The limitations of CFD modelling have been previously described.10 First, to simulate and predict tobramycin concentrations, assumptions had to be made for ELF thickness and effective tobramycin concentrations. Secondly, the model does not account for sputum binding or mucociliary clearance. Finally, the following parameters were not patient-specific: the upper airway, airways with a diameter <1–2 mm, and breathing profiles. An exception to this limitation would be the breathing profiles for the Akita®, which were based on the FEV1 value of that specific patient similar to what would be used in clinics. For the PARI-LC® Plus, a range of breathing profiles was simulated based on the age and height of the specific patient. Future modelling studies could implement patient-specific breathing profiles and upper airways to make an even more reliable estimation of the required tobramycin concentrations for specific patients.
Conclusions
Our model predicts that high concentrations of inhaled tobramycin are delivered to the small airways of the lungs, with the Akita® being twice as efficient as the PARI-LC® Plus.

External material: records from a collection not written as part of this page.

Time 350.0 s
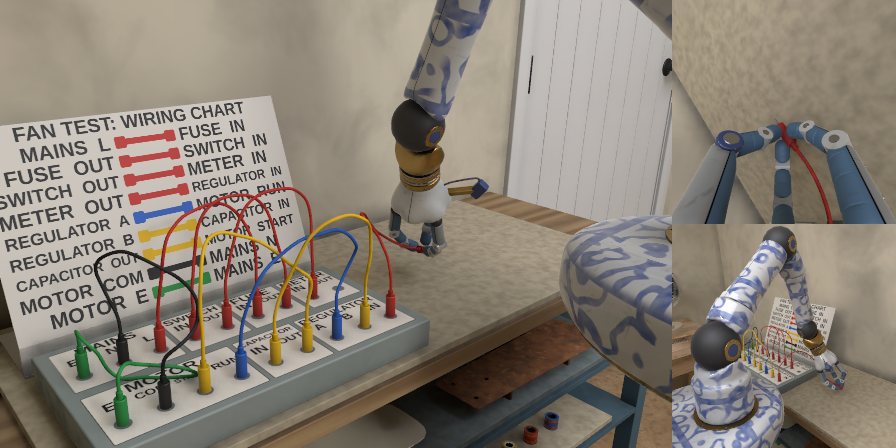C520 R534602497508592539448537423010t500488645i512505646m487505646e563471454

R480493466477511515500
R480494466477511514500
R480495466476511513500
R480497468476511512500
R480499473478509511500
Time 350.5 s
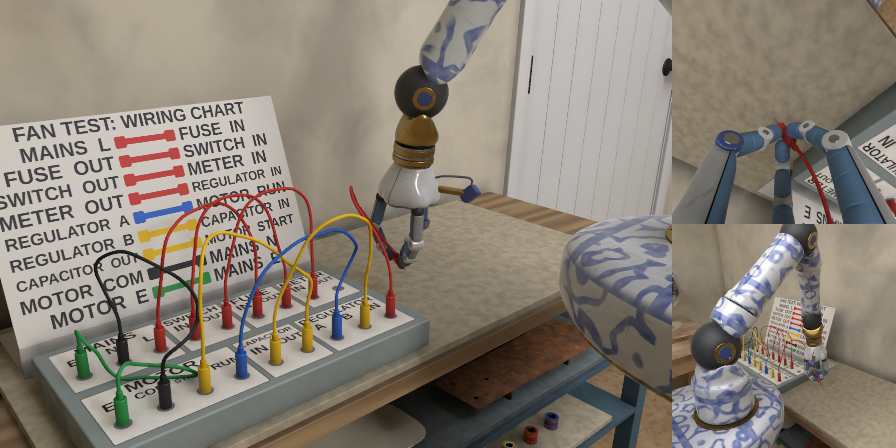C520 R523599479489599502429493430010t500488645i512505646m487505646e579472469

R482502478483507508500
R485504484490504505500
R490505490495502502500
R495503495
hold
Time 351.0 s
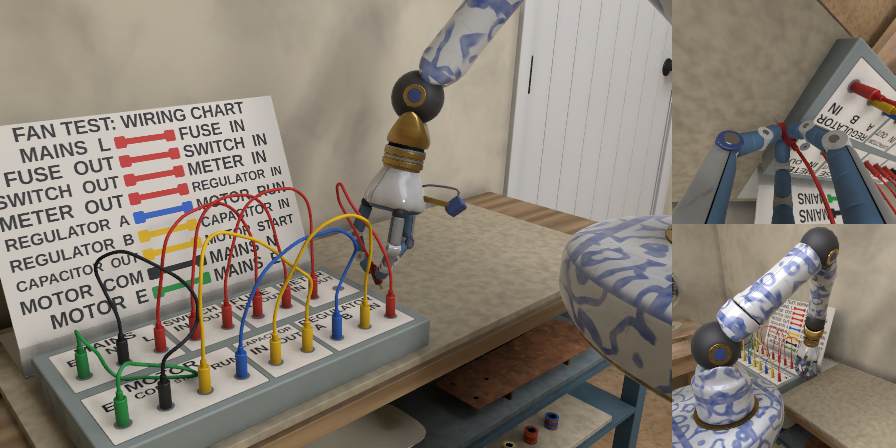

For effective killing of more resistant Pa strains, inhalation of a double tobramycin dose would be required. As inhalation of a double dose is not associated with acute toxicity, we thus recommend a once-daily, double dose of nebulized tobramycin in patients who do not improve with standard care. The Akita® would be more efficient as only half the dose is required, which reduces treatment time. However, the PARI-LC® Plus could also be used when the patient is able to execute a slow and deep inhalation throughout nebulization.
Acknowledgements
Data from the manuscript have been presented as an e-poster at the Thirty-ninth European Cystic Fibrosis Society Conference (ECFS), Basel, Switzerland, 2016 (ePS06.4).
Funding
This study was supported by an unconditional grant from Chiesi Farmaceutici S.p.A. This was an investigator-initiated study.
Transparency declarations
J. W. M. has received research funding from Adenium, AstraZeneca, Basilea, Cubist, Polyphor, Roche, Eumedica, Basilea, VenatorX, AiCuris, Gilead and Wockhardt. H. M. J. reports incidental consultancies from Vertex and Gilead, outside the submitted work. All financial aspects of the above mentioned activities are handled by the BV Kindergeneeskunde of the Erasmus MC-Sophia Children s Hospital. H. A. W. M. T. reports other from Roche, other from Pharmaxis, other from Novartis, grants from CFF, grants and other from Vertex and grants and other from Gilead, outside the submitted work. In addition, H. A. W. M. T. has a patent licenced with Activaero, has a patent PRAGMA-CF scoring system issued and is heading the Erasmus MC-Sophia Children's Hospital core laboratory LungAnalysis. All financial aspects of the above-mentioned activities are handled by the BV Kindergeneeskunde of the Erasmus MC-Sophia Children's Hospital. All other authors: none to declare.
Supplementary data
Figure S1 is available as Supplementary data at JAC Online.